Encontramos muito deste ilusionismo no artigo de Cristina Roldão, desde logo no panegírico à heroicidade da rainha Njinga. Efectivamente, a socióloga insiste em que a rainha africana é uma das figuras que personifica a resistência negra à escravatura, e que o facto de não ter rompido “totalmente” (sic) com essa prática não retiraria legitimidade ao contributo que terá dado “para a luta contra a escravatura”, o que é um mal-entendido que resulta de estar a olhar apenas para uma parte do quadro. De facto, Cristina Roldão diz que Njinga resistiu “à escravatura do seu povo pelos europeus” e supõe que isso é um grande feito anti-escravista. Não o é. Quase todos os povos tinham normas que dificultavam ou proibiam a venda da sua própria gente. Eram os inimigos e os que vinham de fora que se escravizavam e traficavam, como muitos reinos africanos fizeram. Os negreiros brancos e cristãos também tinham normas que proibiam a escravização de outros brancos cristãos. Julgará Cristina Roldão que também eles eram grandes lutadores contra a escravatura?

E, como era inevitável, e se bem que não use a palavra servidão, a socióloga preocupa-se também em distinguir o “tráfico transatlântico de pessoas escravizadas de outras formas de escravatura no continente africano”. Acha que na primeira se usou uma forma de exploração “proto-industrial” do trabalho que teria originado o capitalismo, ao passo que, na forma africana, “prevaleceu o uso de mão-de-obra escravizada para trabalho doméstico, exploração sexual e demonstração de prestígio”. Deixa, assim, de fora dessa forma africana de escravatura, entre outros, os escravos que eram destinados a ser mortos em cerimónias várias e os muitos que, no final do século XIX, no califado de Sokoto, e tal como acontecera nas Américas, eram usados exaustivamente em regime de plantação. Não lhe bastando essa omissão, Cristina Roldão prossegue a distinção entre escravatura ocidental e africana, dando um tom menos pesado à segunda. Assim, entre os africanos a pessoa escravizada estaria numa posição de “inferioridade social”, mas tenderia “a ser considerada humana”; no Ocidente, a escravatura teria uma base racial e as pessoas negras — na opinião da socióloga — não seriam “totalmente humanas, nem cultural nem biologicamente”.

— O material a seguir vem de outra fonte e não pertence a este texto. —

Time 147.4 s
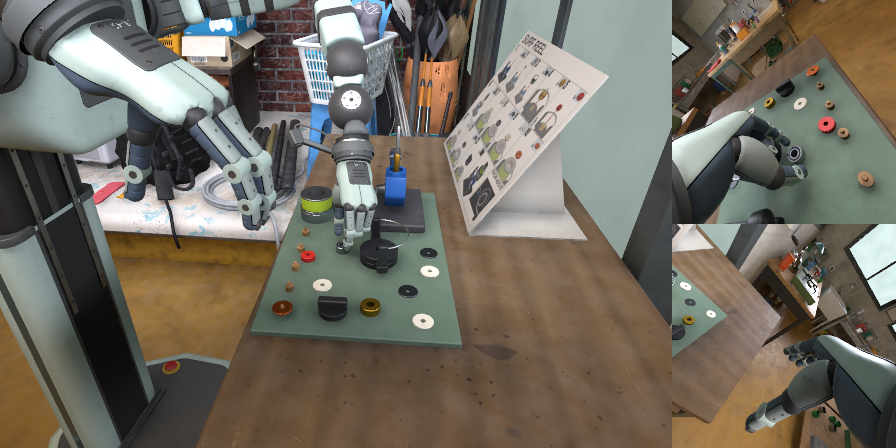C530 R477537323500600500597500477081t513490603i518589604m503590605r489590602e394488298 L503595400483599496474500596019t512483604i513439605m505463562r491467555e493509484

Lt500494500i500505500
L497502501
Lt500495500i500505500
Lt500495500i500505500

Tudo isto está errado ou enviesado. Não é necessariamente verdade que, em África, um escravo fosse socialmente inferior. Também não é verdade que as pessoas fossem “arrancadas a África para serem escravizadas nas Américas”, como Cristina Roldão afirma, pois essas pessoas já haviam sido escravizadas em África e era, por norma, nessa condição que eram entregues aos negreiros que as levavam para o outro lado do Atlântico. Mas é sobretudo a ideia de que, no Ocidente, as pessoas negras não eram consideradas totalmente humanas que é arrepiante, até pelo tom dogmático e radical da afirmação. Cristina Roldão não fundamentou essa estranha afirmação, o que é pena. Seria interessante ver onde foi buscar ideia tão errada. E errada porque as pessoas escravizadas sempre foram, para o pensamento cristão, filhas de Adão e Eva, iguais a todas as outras, criadas à imagem de Deus e dotadas, como quaisquer outras, de uma alma — e durante muito tempo a fundamentação ideológica do tráfico assentou justamente na ideia da salvação das almas. Biologicamente foram geralmente entendidas da mesma forma. Houve excepções,como já referi num outro artigo, mencionando especificamente Edward Long, o autor setecentista de History of Jamaica, que considerava que os africanos não pertenciam à mesma espécie dos europeus. Mas pessoas como Long eram relativamente raras nessa altura e, tanto quanto sei, raríssimas em Portugal.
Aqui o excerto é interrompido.